Reviews of school networks have identified positive impacts on professional development and good practice sharing (Armstrong, Citation2015). For example, Armstrong (Citation2015) discusses the Teaching School Alliances, in which schools collaborated on research and development projects, arguing that they enhanced the teaching practice of participants, increasing their innovation, motivation, and openness to sharing. There is less evidence on the direct impact of these school networks on student outcomes, which may be explained by this not being the primary focus of the networks and also as a result of evaluation timeframes.

Gatsby Benchmarks and student outcomes

Building on literature review evidence commissioned by the Education Endowment Foundation about the value of good career guidance for young people’s outcomes (Hughes et al., Citation2016), new findings are emerging that suggest positive impacts for career programmes specifically measured in terms of Gatsby Benchmarks. In the North East Local Enterprise Partnership Gatsby Pilot (2015–17), stronger performance on the Gatsby Benchmarks was associated with improved career readiness scores, using a student self-completion questionnaire (Hanson & Neary, Citation2020) and tentatively also with higher attainment in national exams at the end of Key Stage 4, when students are aged 14–16 (Hanson et al., Citation2021).

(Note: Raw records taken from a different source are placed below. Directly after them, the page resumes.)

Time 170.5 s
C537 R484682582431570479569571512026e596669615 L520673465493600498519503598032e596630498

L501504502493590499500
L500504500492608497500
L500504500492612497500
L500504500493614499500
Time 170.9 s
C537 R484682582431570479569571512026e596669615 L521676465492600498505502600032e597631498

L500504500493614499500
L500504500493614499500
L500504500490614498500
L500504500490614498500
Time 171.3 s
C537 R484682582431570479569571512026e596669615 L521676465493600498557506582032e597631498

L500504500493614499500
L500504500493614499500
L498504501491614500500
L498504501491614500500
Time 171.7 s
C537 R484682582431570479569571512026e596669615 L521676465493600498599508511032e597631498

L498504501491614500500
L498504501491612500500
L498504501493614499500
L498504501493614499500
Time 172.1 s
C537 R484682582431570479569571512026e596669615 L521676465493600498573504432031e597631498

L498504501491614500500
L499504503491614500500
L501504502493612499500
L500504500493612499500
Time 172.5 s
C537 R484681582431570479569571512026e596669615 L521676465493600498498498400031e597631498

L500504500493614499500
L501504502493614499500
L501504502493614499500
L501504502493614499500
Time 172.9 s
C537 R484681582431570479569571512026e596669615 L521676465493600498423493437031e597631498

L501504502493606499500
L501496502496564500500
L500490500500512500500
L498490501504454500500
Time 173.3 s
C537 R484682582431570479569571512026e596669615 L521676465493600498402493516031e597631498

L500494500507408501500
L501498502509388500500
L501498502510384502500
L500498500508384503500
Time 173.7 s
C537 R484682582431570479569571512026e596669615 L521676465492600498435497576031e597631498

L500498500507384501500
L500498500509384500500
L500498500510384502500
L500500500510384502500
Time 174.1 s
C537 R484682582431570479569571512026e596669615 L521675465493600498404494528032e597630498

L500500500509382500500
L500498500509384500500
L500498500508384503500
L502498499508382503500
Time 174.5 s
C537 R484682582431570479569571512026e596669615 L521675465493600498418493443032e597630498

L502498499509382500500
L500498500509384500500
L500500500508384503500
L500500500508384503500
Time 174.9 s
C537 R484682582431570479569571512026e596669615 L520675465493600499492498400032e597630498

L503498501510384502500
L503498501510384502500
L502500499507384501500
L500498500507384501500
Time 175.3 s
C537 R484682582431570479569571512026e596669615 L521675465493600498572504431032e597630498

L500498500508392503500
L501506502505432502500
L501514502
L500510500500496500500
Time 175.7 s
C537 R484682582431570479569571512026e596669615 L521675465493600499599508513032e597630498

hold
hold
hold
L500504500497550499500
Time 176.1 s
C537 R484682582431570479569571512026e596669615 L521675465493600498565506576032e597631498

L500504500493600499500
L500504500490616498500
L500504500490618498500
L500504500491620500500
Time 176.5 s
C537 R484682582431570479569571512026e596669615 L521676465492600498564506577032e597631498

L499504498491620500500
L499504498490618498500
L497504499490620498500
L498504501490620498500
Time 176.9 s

Analysis of national data supports the link between school performance against the Gatsby Benchmarks and post-16 student destinations (Percy & Tanner, Citation2021). Using administrative data on careers provision, higher self-reported scores for Gatsby Benchmark delivery were associated with the chances of being in education, employment, or training (EET) after leaving school. Specifically, for each additional benchmark achieved out of eight, there was an average 1.5% increase, statistically significant at the 5% level, in the odds of sustained EET destination outcomes for the 2017/18 graduating Year 11 cohort. This analysis was based on a binomial Generalised Linear Model with controls in place for area and school characteristics, including Ofsted score, Free School Meals (FSM) percentage, local unemployment rate, school-level academic attainment (Attainment 8 score), and type and size of school (n = 2,382). For example, if a school went from zero to eight benchmarks, this model would expect the proportion in sustained KS4 destinations to increase from 92.8% to 93.5%. A similarly significant, slightly larger relationship was identified among the smaller cohort of schools providing Gatsby Benchmark data for the 2016/17 cohort of Year 11 completers.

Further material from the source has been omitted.